THE FOX-WOMAN. Philadelphia & London: J. B. Lippincott Company, 1900. Octavo, pp. [1-6] 7-308 [309-320: ads], frontispiece with illustration by Virginia H. Davisson, title page printed in red and black, original pictorial white cloth, front and spine panels stamped in red and purple, rear panel stamped in red (binding signed "H"), t.e.g., other edges untrimmed. First edition. A presentation copy with initialed inscription by Long on the front free endpaper: "Das heist vergiss-mein-nich" (This means "forget-me-not"). "If the exotic quality in [Lafcadio] Hearn was made authentic by observation, that of John Luther Long (1861-1927) was largely the product of his imagination, at times of high order, and one that has not had proper appreciation either in fiction or drama. He was never in Japan, but inspired by information which he received from his sister, Mrs. Irwin Currell, he established an atmosphere which has the illusion of reality, and from it he evolved one character at least, of supreme importance who has passed into world literature ... Long continued his exotic romance in THE FOX WOMAN (1900), an imaginative novel of a crippled Japanese artist and his worship of a beautiful but soulless American woman to whom he is just a passing whim. She is the 'Fox Woman' of the Japanese, who is without a soul.
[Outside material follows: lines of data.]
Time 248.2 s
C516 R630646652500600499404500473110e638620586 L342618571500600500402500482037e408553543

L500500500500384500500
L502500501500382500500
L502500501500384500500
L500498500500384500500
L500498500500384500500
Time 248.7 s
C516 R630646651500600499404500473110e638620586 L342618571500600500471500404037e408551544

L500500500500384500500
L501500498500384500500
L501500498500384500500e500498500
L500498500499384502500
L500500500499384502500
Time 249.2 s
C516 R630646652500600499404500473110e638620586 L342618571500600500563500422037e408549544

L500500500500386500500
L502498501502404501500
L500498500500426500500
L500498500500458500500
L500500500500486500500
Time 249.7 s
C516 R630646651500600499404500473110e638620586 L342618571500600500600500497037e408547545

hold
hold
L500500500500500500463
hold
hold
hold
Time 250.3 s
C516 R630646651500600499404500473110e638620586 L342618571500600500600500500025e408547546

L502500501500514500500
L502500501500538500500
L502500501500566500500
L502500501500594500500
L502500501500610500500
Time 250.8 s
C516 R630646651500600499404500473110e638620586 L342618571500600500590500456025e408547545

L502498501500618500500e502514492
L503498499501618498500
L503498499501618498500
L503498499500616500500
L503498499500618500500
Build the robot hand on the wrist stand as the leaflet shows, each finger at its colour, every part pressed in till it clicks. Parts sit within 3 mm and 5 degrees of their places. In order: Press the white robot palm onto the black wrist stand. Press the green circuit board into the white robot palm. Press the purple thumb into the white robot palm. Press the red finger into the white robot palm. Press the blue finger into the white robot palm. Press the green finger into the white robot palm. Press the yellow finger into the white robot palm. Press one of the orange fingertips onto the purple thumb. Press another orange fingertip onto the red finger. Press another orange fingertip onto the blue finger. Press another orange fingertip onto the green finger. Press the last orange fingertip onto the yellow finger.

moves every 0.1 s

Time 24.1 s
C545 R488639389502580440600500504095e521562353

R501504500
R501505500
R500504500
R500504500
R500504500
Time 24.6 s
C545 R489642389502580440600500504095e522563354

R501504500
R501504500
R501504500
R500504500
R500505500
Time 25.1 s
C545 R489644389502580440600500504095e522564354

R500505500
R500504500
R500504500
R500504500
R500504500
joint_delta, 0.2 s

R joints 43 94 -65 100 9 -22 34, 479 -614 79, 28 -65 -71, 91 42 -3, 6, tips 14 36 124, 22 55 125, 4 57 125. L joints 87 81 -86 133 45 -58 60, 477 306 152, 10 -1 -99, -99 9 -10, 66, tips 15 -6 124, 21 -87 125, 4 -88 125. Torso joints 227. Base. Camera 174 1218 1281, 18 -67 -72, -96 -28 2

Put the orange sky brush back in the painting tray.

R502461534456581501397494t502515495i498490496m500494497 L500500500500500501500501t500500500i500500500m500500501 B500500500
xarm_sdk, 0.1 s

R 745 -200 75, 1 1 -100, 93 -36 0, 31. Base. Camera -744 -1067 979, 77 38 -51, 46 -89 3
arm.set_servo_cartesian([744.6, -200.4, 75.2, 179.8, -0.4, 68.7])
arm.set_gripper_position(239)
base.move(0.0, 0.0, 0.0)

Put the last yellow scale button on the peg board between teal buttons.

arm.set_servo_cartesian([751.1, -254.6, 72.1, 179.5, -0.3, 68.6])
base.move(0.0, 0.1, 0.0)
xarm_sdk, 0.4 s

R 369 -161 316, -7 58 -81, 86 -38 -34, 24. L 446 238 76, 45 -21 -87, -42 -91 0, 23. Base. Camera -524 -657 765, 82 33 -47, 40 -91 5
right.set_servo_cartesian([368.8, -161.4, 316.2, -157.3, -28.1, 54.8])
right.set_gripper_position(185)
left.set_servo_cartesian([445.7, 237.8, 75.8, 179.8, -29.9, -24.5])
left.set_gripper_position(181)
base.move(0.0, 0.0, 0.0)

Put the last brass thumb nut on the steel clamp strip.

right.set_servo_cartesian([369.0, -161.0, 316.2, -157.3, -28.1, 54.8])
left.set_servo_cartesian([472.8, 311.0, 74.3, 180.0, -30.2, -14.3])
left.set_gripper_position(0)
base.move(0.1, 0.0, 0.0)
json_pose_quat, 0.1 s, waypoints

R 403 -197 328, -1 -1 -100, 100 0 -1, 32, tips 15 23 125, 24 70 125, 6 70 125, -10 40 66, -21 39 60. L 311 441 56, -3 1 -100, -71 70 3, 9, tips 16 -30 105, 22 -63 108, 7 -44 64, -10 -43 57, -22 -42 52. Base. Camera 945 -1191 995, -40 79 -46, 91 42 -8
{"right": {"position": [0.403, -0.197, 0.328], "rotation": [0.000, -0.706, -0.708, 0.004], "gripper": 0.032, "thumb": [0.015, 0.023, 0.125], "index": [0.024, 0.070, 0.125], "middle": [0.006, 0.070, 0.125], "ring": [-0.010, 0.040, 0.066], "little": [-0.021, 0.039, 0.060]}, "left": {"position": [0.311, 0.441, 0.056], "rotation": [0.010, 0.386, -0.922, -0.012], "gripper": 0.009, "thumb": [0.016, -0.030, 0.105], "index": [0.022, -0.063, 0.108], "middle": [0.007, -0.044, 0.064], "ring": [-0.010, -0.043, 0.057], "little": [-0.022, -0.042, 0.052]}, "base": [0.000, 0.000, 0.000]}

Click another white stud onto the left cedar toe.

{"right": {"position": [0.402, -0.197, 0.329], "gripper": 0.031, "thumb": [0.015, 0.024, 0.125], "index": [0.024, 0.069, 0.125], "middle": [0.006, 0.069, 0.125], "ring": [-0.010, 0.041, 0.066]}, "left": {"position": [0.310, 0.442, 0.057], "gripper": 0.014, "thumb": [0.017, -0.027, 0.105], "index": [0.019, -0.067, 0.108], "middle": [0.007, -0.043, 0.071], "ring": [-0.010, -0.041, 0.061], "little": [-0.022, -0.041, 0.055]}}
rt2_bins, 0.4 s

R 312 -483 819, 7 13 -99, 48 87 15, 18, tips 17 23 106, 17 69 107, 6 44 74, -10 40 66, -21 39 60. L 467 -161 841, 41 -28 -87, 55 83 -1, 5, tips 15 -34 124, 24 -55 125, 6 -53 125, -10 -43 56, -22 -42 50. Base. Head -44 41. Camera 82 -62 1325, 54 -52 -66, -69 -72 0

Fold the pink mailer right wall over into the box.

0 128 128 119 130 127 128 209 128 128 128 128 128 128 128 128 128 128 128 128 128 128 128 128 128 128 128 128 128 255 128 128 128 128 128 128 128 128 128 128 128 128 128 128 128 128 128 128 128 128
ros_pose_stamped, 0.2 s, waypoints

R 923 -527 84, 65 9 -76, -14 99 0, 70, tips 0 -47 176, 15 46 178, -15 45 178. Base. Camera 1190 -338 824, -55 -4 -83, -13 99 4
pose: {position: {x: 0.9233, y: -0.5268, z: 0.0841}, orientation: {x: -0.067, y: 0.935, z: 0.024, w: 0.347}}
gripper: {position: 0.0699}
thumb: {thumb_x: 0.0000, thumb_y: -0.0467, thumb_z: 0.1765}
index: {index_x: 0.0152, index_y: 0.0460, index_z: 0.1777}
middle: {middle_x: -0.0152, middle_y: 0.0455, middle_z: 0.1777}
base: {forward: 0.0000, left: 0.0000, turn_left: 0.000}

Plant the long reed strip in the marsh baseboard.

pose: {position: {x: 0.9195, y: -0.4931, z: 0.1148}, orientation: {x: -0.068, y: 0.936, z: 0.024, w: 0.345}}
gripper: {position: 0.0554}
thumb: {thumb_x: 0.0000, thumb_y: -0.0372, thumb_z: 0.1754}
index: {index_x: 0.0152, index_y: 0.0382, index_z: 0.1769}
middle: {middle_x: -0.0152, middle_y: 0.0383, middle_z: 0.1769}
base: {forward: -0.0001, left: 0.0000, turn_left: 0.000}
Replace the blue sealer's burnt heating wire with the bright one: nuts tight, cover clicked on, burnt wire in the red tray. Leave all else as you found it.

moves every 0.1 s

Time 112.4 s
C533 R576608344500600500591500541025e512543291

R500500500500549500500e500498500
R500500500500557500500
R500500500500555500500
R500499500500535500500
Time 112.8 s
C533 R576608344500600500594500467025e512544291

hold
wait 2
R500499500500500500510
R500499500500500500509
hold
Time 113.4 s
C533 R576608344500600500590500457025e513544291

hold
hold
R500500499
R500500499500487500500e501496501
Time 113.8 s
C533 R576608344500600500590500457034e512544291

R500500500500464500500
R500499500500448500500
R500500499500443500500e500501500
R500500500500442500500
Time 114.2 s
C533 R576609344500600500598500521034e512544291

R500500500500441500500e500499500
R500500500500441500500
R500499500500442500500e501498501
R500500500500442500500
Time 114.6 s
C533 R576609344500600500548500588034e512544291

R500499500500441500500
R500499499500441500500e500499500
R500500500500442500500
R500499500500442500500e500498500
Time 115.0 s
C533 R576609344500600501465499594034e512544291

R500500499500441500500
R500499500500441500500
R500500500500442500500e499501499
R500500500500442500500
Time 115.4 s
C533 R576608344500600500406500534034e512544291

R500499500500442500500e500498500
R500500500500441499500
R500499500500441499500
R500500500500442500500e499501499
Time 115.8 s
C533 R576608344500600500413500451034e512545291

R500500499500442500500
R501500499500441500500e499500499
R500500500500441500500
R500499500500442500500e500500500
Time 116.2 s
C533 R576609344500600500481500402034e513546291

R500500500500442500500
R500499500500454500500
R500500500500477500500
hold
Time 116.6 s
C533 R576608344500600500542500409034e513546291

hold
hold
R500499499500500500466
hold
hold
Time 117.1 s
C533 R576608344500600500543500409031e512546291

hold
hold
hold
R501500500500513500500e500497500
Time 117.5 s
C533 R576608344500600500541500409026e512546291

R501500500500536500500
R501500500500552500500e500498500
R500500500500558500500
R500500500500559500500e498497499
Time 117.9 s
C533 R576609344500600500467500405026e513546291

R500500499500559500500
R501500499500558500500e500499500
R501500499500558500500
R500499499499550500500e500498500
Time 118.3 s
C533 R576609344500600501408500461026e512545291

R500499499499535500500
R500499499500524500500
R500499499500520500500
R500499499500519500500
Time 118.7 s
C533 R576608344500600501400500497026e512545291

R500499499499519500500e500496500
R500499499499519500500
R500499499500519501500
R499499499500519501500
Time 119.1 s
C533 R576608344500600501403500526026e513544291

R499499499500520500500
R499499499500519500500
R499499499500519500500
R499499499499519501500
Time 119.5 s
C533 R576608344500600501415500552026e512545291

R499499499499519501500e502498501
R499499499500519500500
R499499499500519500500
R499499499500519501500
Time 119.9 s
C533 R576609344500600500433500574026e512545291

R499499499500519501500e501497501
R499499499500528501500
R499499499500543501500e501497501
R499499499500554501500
For her own pleasure she models him after the hideous Ni-O figures, and in order to please her he tries to look like these grotesques until he grows as bestial as they and his soul becomes subject to his body, just as before his ugly body had been made noble in the eyes of his wife, Jewel, by the splendor of his soul. Long uses effectively the utter submission of a Japanese wife to her husband's will in Marushida's present to Miss Carroway of Jewel for her body servant. The inevitable discovery on the artist's part of his abandonment by the goddess and the return of Jewel are told simply and naturally." - Quinn, American Fiction, pp. 516-518. Long is best known for his long short story "Madame Butterfly," dramatized in collaboration with David Belasco, later made into the famous opera by Puccini. Wright (III) 3388. Stamping on spine panel faded, mild dust soiling to rear panel, a very good copy. A very nice copy of a rare vampire novel. (#136802).